Во дворе отчаянно пахло весной, и Вера с готовностью впустила в легкие теплый мартовский воздух. На секунду она даже зажмурилась от удовольствия. Но тут на нее обрушилась невыносимая тоска. Так было каждый раз, когда закрывалась очередная книга, и ей приходилось возвращаться в убогую реальность повседневной жизни.
Все оказалось, как она предполагала – и одутловатый дядя Коля, тянущий к ней трясущиеся руки, и преданный Дружок, пытающийся вывернуться из ошейника и все-таки цапнуть этого надоедливого пьяницу, и тоскливый взгляд Буренки, изнывающей от распирающей боли в вымени.
Глубокие моральные терзания остались в беспощадно захлопнутой книжке. И ей вновь пришлось возвращаться к серой безрадостной жизни. Откинув назад тяжелую русую косу, она погладила корову между рогами, присела на корточки и вспомнила о том, что тридцать лет – это еще не конец жизни, а только ее начало. Кажется, так было написано в «Космополитене». Вспомнив про толстый журнал в яркой многоцветной обложке, Вера улыбнулась. Никогда бы не подумала, что ее заинтересует подобное чтиво, оказавшееся у нее случайно и совершенно дико смотревшееся на фоне потрепанных, но от этого не менее благородных произведений классиков. Первое время она даже стыдилась этого несоответствия и убирала журнал подальше от укоризненных взглядов признанных гениев русской литературы. Но со временем и он гармонично вписался в их стройный ряд. И Вера умудрилась полюбить его почти как «Мертвые души». Может быть, чуть меньше…
– Конечно, это у них там, тридцатник – это самый расцвет, а у нас женщина в таком возрасте чуть ли ни старухой считается, – вслух проворчала она.
– Верунчик, выручи еще разочек, а? – продолжал стенать дядя Коля с улицы. – Ты ж знаешь. Я только до пенсии. Как получу – сразу к тебе.
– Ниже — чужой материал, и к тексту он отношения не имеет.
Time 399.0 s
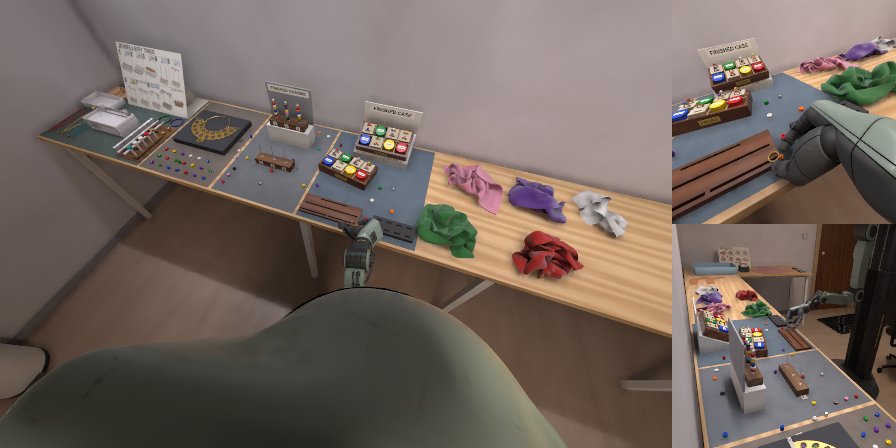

Вера только досадливо покачала головой. Кто бы ей одолжил… хотя бы крошечную толику красивой, обеспеченной жизни, про которую пишут в журналах и показывают по телевизору. Она сама жила на одно пособие по инвалидности. Хотя в деревне этого было вполне достаточно. У нее была корова, куры и огород, которые не давали умереть с голоду. Она даже в продуктовый магазин ходила только один раз в месяц, за мукой и крупой. Остальное было свое – домашнее.
Но избавиться от дяди Коли было гораздо сложнее, чем от солнечного лучика. Когда Вера вышла из сарая, он по-прежнему стоял, привалившись грудью на забор, просовывая внутрь заросшую опухшую физиономию.
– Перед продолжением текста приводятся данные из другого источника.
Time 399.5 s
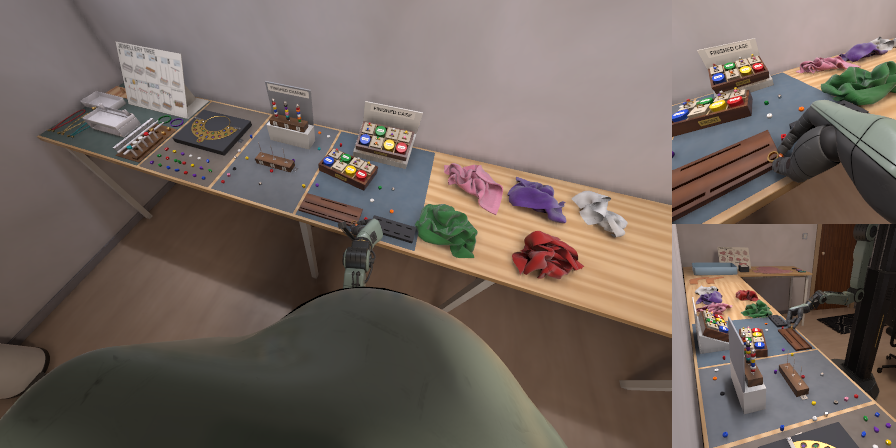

– Спасу от вас никакого нет, – вздохнула Вера. – Алкаш чертов. Отца моего своим пойлом на тот свет отправил. Теперь и сам туда собираешься?
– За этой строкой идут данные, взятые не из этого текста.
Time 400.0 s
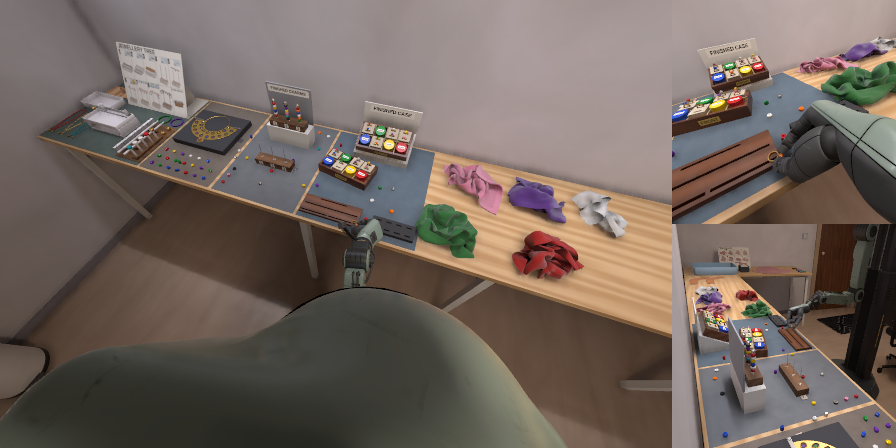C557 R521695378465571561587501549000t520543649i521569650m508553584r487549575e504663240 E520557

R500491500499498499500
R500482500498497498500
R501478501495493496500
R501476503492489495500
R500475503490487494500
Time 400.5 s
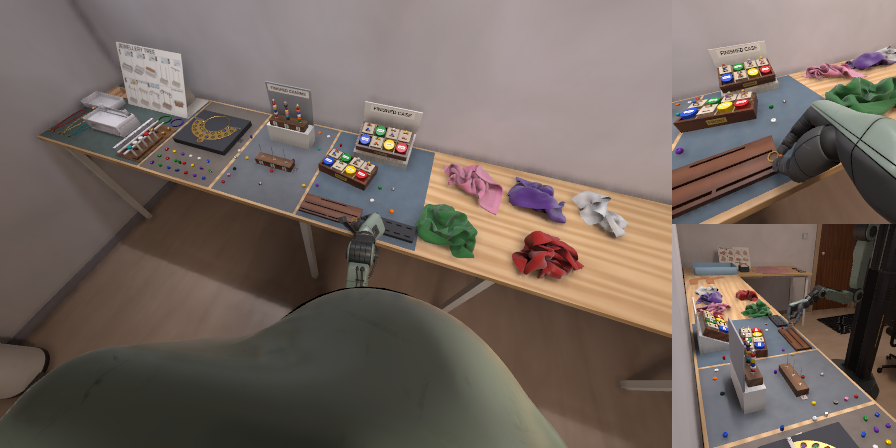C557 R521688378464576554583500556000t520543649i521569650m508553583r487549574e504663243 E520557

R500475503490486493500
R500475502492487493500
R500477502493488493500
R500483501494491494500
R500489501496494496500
– Что ты такое говоришь, Верунь! – сделал круглые глаза старик. – Я ж отца твоего любил. Он ведь моим лучшим другом был.
– Собутыльником, а не другом он тебе был, – сказала Вера и погрозила кулаком Дружку, в порыве нежности собравшемуся поставить передние лапы ей на грудь. Так он выражал свою любовь. Хоть и знал, что хозяйке такое проявление чувств не нравится.
– Просто здоровишко у твоего бати совсем слабеньким оказалось, – кажется, в глазах дяди Коли даже блеснула слеза. – Кто ж знал…
– Да куда уж ему до тебя, старого алкаша, – усмехнулась Вера. – Могу только тридцать рублей дать. Больше нету.
– Давай хоть полтинник, – оживился старик.
– Обойдешься! – вспылила Вера. – Тебя поить буду, а сама впроголодь жить?!
– Так бы и сказала, – замахал руками дядя Коля. – Нет так нет. Давай сколько есть.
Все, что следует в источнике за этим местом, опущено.